War is a blunt instrument. Civilians are inevitably killed no matter how hard we try to avoid it. Although estimates range widely from dozens to hundreds, civilians were inadvertently killed by allied forces in Libya, despite enormous efforts to spare them. Whether the operation saved more lives than would have been lost had there been no operation is an unanswerable question. However, it can be said that the concept of humanitarian warfare is an oxymoron; war may serve some morally justifiable purpose (self defense, for example), but it is not a fit instrument for expressing one’s supposed humanitarianism. Given all the instability and violence that occurred in Libya since the military intervention, the question can rightly be asked whether they, too, should be put into the ledger counting the casualties of the intervention. If not, then the principle of R2P is but an empty statement of intent devoid of any real moral accountability.

Finally, there is the question of how R2P affects the United States. Since the U.S. has a veto on the U.N. Security Council, it will never be forced to send an armed force in defense of the R2P principle against its will. But that is not the real concern. Rather, it is that, over time, the norm will be established that the only proper use of American military force is for the kinds of humanitarian operations implied by the R2P principle. Woodward and Morrison imply such a norm when they say “R2P is arguably the most radical adjustment to sovereignty since the Peace of Westphalia was signed in 1648.” The authors see this as a positive development, rather than as a concern for the use of force. They envision it as a revolutionary advance, a “victory for democracy because it pledges to support sovereign rule only when it protects the populace it governs.”

Undermining national sovereignty as a principle is a double-edged sword for the United States. As any U.S. diplomat with U.N. experience will tell you, many nations around the world are all too happy to downplay national sovereignty if it means criticizing the internal practices of the United States or Israel. And yet they jealously defend that sovereignty when it comes to their own acts. More fundamentally, however, the purposes of U.S. armed forces are still, first and foremost, to defend the sovereignty, security and freedom of the American people. They are not primarily mercenary forces to be deployed at the behest of a U.N. body, no matter how well intended that mission may be. Therefore, significantly altering U.S. military missions or planning to accommodate the R2P doctrine would be misguided.

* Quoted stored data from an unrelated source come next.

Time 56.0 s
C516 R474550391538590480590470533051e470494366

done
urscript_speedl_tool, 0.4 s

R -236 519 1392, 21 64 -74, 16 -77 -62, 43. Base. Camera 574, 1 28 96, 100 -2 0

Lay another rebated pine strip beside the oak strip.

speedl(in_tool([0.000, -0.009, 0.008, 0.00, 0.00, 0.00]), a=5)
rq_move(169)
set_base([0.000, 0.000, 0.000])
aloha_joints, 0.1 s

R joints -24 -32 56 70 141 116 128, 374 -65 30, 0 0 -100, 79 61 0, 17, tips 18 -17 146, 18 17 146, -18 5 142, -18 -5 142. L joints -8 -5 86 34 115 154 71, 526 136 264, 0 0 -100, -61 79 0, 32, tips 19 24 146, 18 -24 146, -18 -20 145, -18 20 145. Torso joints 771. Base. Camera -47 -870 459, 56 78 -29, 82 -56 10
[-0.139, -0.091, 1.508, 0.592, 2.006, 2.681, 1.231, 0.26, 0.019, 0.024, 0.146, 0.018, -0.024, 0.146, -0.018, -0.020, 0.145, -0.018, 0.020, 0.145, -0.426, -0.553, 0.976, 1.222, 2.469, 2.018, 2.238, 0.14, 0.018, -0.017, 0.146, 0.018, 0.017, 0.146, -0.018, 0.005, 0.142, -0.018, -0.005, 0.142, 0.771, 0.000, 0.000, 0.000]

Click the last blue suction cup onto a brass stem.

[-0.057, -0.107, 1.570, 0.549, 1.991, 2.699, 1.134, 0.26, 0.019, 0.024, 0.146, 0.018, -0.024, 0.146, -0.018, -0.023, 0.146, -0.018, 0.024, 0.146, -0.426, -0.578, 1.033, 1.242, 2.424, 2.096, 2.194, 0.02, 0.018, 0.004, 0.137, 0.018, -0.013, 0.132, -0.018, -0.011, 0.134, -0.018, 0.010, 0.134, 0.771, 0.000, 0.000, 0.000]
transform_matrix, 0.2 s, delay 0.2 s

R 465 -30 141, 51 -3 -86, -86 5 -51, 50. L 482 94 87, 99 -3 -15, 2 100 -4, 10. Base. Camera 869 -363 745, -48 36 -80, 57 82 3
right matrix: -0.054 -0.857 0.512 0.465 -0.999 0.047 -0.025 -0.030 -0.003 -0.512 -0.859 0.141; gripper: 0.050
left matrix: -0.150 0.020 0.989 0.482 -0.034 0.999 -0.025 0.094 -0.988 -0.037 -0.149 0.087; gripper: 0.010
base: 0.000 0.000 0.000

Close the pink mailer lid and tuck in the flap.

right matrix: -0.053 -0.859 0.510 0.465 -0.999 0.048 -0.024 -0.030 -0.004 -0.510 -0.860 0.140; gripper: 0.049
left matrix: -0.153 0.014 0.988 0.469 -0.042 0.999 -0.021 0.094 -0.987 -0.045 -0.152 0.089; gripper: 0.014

After all is said and done, R2P is not really a principle but an aspiration, and a rather weak one at that. Its defenders often say, “The fact that we cannot protect people everywhere is no reason for doing nothing when we can.” In other words, they argue that intervening in the face of mass murder is an option that cannot be relinquished. That is true. But we don’t need R2P to have that option. Whether the U.N. Security Council authorizes such an intervention will always be a practical judgment, at the discretion of sovereign members of the UNSC, and depending on all sorts of circumstances. And it is these exceptions that illuminate the weakness of R2P as a principle.

The problem with R2P is that its reality never lives up to its high-sounding principles. If it wanted to, the Security Council could have intervened to stop genocide in Rwanda and elsewhere. The reason it didn’t are the same ones that will likely keep it from doing so elsewhere in the future.

Ultimately R2P is riddled with too many contradictions and practical problems to make it a serious doctrine for implementation by U.S. strategy. It mainly comes down to an argument of moral suasion to intervene against mass murder and genocide, which one can make without resorting to tortured arguments about supposed international principles or even the proper purposes of warfare, and certainly without damaging the vital notion of national sovereignty.

 - Kim R. Holmes is a Distinguished Fellow at The Heritage Foundation. He was Assistant Secretary of State for International Organizations under President George W. Bush.